REVIEW: After Half A Decade Removed From The Public Eye, Kendrick Lamar Returns With His Most Private LP Release ‘Mr. Morale & The Big Steppers’

On “DUCKWORTH.”, the final track from Kendrick Lamar’s Pulitzer prize-winning album DAMN., the Compton native revealed a story from his family past that sounds too consequential to be true. In this closing remark to the impeccable and historic 2017 LP, the massively accomplished orator details the crossing of paths between his father and the owner of his (now former) label/musical mentor Anthony “Top Dawg” Tiffith. Tiffith decides against a plot he had to rob the restaurant Kendrick’s father worked at, a plot that could have turned gruesome for Lamar’s father. This interaction occurs as Kendrick is just a young child, and the tale is summarized without mincing words: “If Anthony killed Duckie, Top Dawg could be serving life/while I grew up without a father, and die in a gunfight” the rapper spits out immediately followed by a resounding gunshot that spirals into the final moments of the record. 

It was a truly bewildering conclusion to the artist’s fourth studio album and a shocking divulgence for someone already so deep into a career of weaving impeccable stories. Though I never expected I would be left to wonder for 5 years and 1 month, I spent much of the subsequent days wondering: how much deeper could Kendrick Lamar go? How much more personal could the MC’s work possibly get?

Kendrick’s answer to this question comes to us in the form of a double album, Mr. Morale & The Big Steppers.

If it isn’t clear in the literal words of the opening track (“United In Grief”) on this final album under Top Dawg Entertainment, Kendrick has been going through something. And though Kendrick Lamar claims “1,855 days, [he’s] been going through something”, it becomes quickly apparent that he has been going through things for much of his life. 

Kendrick Lamar (Photo by Renell Medrano)

One thing it appears Kendrick Lamar has been grappling with in the time it took him to assemble this 73-minute barrage of personal inventory is his own status as a public figure.

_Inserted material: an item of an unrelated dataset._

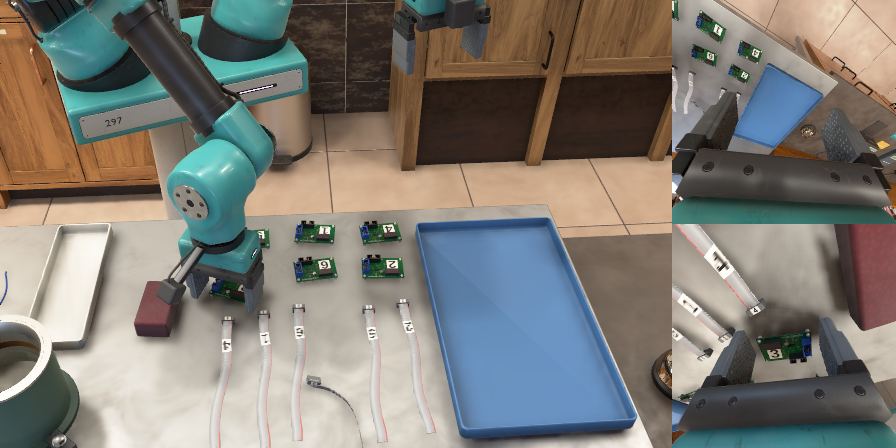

In many ways, fans of Kendrick Lamar have looked to him as a moral compass among a popular culture with few “pure” heroes left. As it only becomes easier to dig up the demons of our celebrity favorites, Kendrick has continued to uphold a distinctly admirable reputation and this is all before his artistic statements on larger societal failings often rooted in racism, classism, and spirituality that have positioned him as a generational thought leader. But with Mr. Morale, Kendrick seems to question if not outright reject this notion most notably on tracks like “Savior” over gorgeously sung backing vocals from Sam Dew and a constantly shifting instrumental.

On track two of disc two, Kendrick channels the words of playwright William Shakespeare over a piano ballad: “heavy is the head that chose to wear the crown”. It is a bleak and morose descent from the uptempo bounce of the latter disc’s opening track “Count Me Out”, a sharp correction of energy and vibe that occurs in multiple instances on this album. With these 18 songs presented through the lens of therapy both as an idea and as a personal practice for Kendrick, it makes sense that the narrative and the approach to his problems are non-linear. 

One unsuspected common trope of Mr. Morale is the focus of sex. While it’s far from unheard of for Lamar to explore sexuality in fine detail (see: “These Walls”, the miraculously soulful fifth track from 2015’s To Pimp A Butterfly), he approaches this universal topic from an extremely nuanced angle that he and few artists in general ever touch. From the deeply confessional reflections on Kendrick’s uncle transitioning on “Auntie Diaries”, a song that has generated widespread controversy over its inclusion of homophobic slurs that Lamar condemns in the final verse; to the eerily haunting and conflicted recollections of Kendrick’s infidelity to his wife via his first sexual encounters with white women on “Worldwide Steppers”; to the absolutely gut-wrenching revelations of sexual abuse and molestation in Kendrick’s own family on “Mother I Sober”, sexual traumas and offenses play a vital role in Kendrick spilling his soul for the world to see.

In the magnificent “Father Time”, my favorite cut from the 18-track work, I believe Kendrick Lamar utters the most imperative line when it comes to understanding Mr. Morale & The Big Steppers: “my life is a plot, twisted from directions that I can’t see”. For much of Kendrick’s discography up to this point, it seemed the well-traveled chronicler was obsessed with understanding why the world around him was the way it was. However, on Mr. Morale, he is grappling with the epiphany that we as flawed beings may have far less agency than we would hope or at least expect. With possibly his clearest opportunity yet to look externally (see: a once in a century global pandemic), Lamar has chosen to give us his most internally focused effort. It is uncomfortable yet therapeutic, offensive yet sincere, aggressive yet indescribably beautiful. As with most of Kendrick Lamar’s artistic statements, I find there is much intention in these contradictory feelings. 

Kendrick Lamar is complicated, and so are we. And so is my ever-growing love for, in my opinion, yet another masterpiece added to this remarkable solo discography.